A landmark study from King's College London found SARS-CoV-2 viral genomes lingering in the lungs of deceased COVID-19 patients. Autopsies uncovered profound abnormalities in pulmonary cells.
Many patients experience symptoms months after SARS-CoV-2 infection, a condition known as long COVID. These include neurological or cognitive issues, sensory disturbances, cardiac problems, dyspnea (shortness of breath), chronic fatigue, and muscle or joint pain.
A King's College study published November 4, 2020, provides key insights. Researchers examined liver, heart, lung, and kidney samples from 41 patients who died from the virus between February and April 2020. Results showed profound disruption to normal lung architecture, with respiratory tissue transforming into fibrous scar tissue.

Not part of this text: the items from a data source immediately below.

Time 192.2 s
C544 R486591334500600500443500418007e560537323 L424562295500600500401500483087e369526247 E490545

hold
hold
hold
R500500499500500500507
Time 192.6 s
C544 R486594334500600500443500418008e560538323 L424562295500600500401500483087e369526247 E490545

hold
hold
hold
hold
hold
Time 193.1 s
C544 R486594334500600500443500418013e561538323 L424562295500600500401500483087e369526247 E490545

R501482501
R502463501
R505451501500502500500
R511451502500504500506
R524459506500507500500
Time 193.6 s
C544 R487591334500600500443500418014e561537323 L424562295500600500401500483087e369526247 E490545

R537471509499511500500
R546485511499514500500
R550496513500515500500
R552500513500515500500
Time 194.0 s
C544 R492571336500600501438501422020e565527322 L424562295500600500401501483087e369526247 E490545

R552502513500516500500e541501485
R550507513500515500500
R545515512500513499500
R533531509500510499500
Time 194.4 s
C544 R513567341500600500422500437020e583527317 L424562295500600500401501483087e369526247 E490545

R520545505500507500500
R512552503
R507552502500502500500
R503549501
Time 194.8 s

The study identified two hallmarks unique to COVID-19 pneumonia in 90% of cases: thrombosis (severe blood clotting) in pulmonary arteries and veins, plus abnormally enlarged lung cells with multiple nuclei from cell fusion—triggered by the virus's spike protein.
Viral genomes persisted long-term in respiratory cells, blood vessel cells, and fused cells, causing structural lung changes that linger for weeks or months and fuel long COVID. No such persistence or inflammation appeared in other organs.
This work advances our understanding: COVID-19 damage stems not just from infected cell death, but from enduring abnormal cells. Researchers are now testing these cells' impact on clotting and inflammation, targeting drugs to block spike protein-induced fusion.